|
Jules Vallès - L'Enfant
«Tu verras tes cousines, elles sont jolies.»
Oui, elles le sont, et comme elles ont l'air déluré, mâtin!
C'est moi qui suis la fille, je redeviens gauche, je me sens bête. Elles parlent très bien français pour des paysannes. Elles ont été à l'école au bourg voisin.
«Un verre de vin! me disent-elles.
- Oui, un verre de vin.»
Je n'en accepte que pour trinquer dans les cabarets ou dans les auberges, parce que c'est gai les verres qui se choquent, comme je ne prends de cognac que pour faire des brûlots: c'est joli les flammes bleues. Mais, ma foi, je me trouve dépassé tout d'un coup par ces cousines à l'air hardi, à la voix tintante, et je vais boire - boire du bleu et du courage.
«À votre santé!» font-elles après avoir versé une goutte, une toute petite goutte au fond de leurs verres.
Elles ont rempli le mien jusqu'au bord.
Je crois que je suis un peu gris. - Gare à vous! cousines.
C'est qu'en effet j'ai un toupet du diable, une audace d'enfer!
Elles ont voulu me faire voir le verger. Va pour le verger! et j'y entre en sautant par-dessus la barrière à pieds joints.
Voilà comme je suis, moi!
Mes cousines me regardent ébahies, je ris en revenant à elles pour leur tendre la main et les aider à enjamber. Une, deux, voyons!

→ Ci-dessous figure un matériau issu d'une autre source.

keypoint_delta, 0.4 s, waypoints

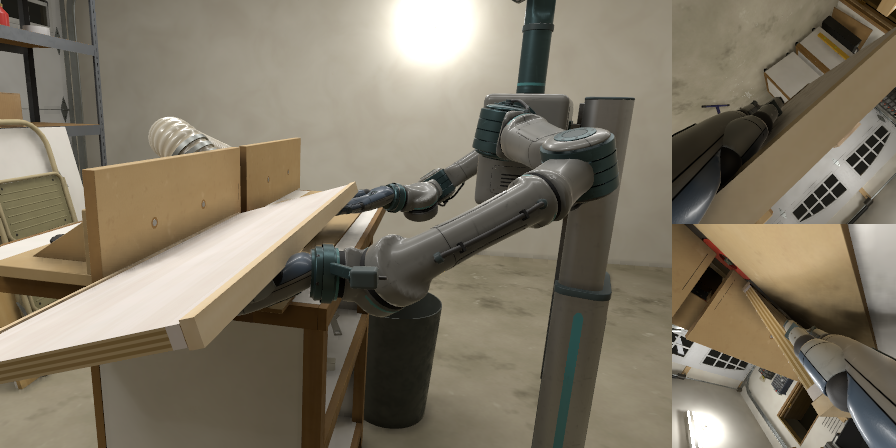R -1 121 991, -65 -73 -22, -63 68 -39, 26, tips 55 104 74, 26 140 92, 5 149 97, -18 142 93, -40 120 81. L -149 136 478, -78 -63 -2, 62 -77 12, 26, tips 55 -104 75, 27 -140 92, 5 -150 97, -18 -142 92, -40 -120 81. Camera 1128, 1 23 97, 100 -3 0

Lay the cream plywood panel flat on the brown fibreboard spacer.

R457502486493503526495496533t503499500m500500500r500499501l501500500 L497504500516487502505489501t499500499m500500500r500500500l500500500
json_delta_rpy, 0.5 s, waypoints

Elles poussent de petits cris et me retombent dans les bras en mettant pied à terre; elles s'appuient et s'accrochent, et nous allons dégringoler! Nous dégringolons, ma foi, on perd tous l'équilibre, et nous tombons sur le gazon. Elles ont des jarretières bleues.
Comme il fait beau! un soleil d'or! de larges gouttes de sueur me tombent des tempes, et elles ont aussi des perles qui roulent sur leurs joues roses. Le bourdonnement des abeilles qui ronflent autour des ruches, derrière ces groseilliers, met une musique monotone dans l'air...

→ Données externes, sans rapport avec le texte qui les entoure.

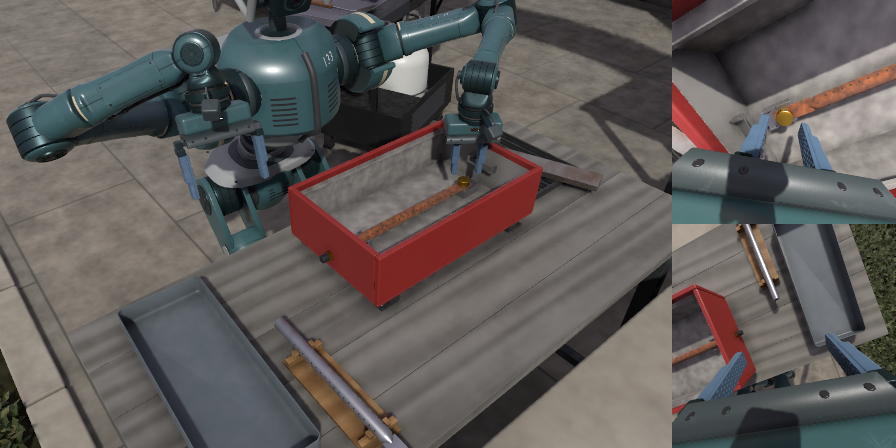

«Qu'est-ce que vous faites donc là-bas?» crie une voix du seuil de la maison.
Ce que nous faisons?... Nous sommes heureux, heureux comme je ne l'ai jamais été, comme je ne le serai jamais. J'enfonce jusqu'aux chevilles dans les fleurs et je viens d'embrasser deux joues qui sentaient la fraise.

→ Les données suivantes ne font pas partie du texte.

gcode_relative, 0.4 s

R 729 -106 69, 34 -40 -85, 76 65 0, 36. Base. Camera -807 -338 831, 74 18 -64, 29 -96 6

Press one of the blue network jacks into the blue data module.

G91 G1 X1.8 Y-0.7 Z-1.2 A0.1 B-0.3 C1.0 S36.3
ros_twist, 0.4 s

Il faut rentrer, on nous appelle! Nous revenons comme des gens sages, et ces demoiselles m'ont pris chacune par un bras; elles s'appuient un peu en croisant les mains et me secouant le coude, chaque fois qu'elles veulent m'apprendre quelque chose, ou me demander ce que je sais.
On me gronde déjà, remarquez! On prétend que je ne réponds pas ou que je réponds mal. «On ne me dira plus rien si je me moque comme ça... Voulez-vous bien!»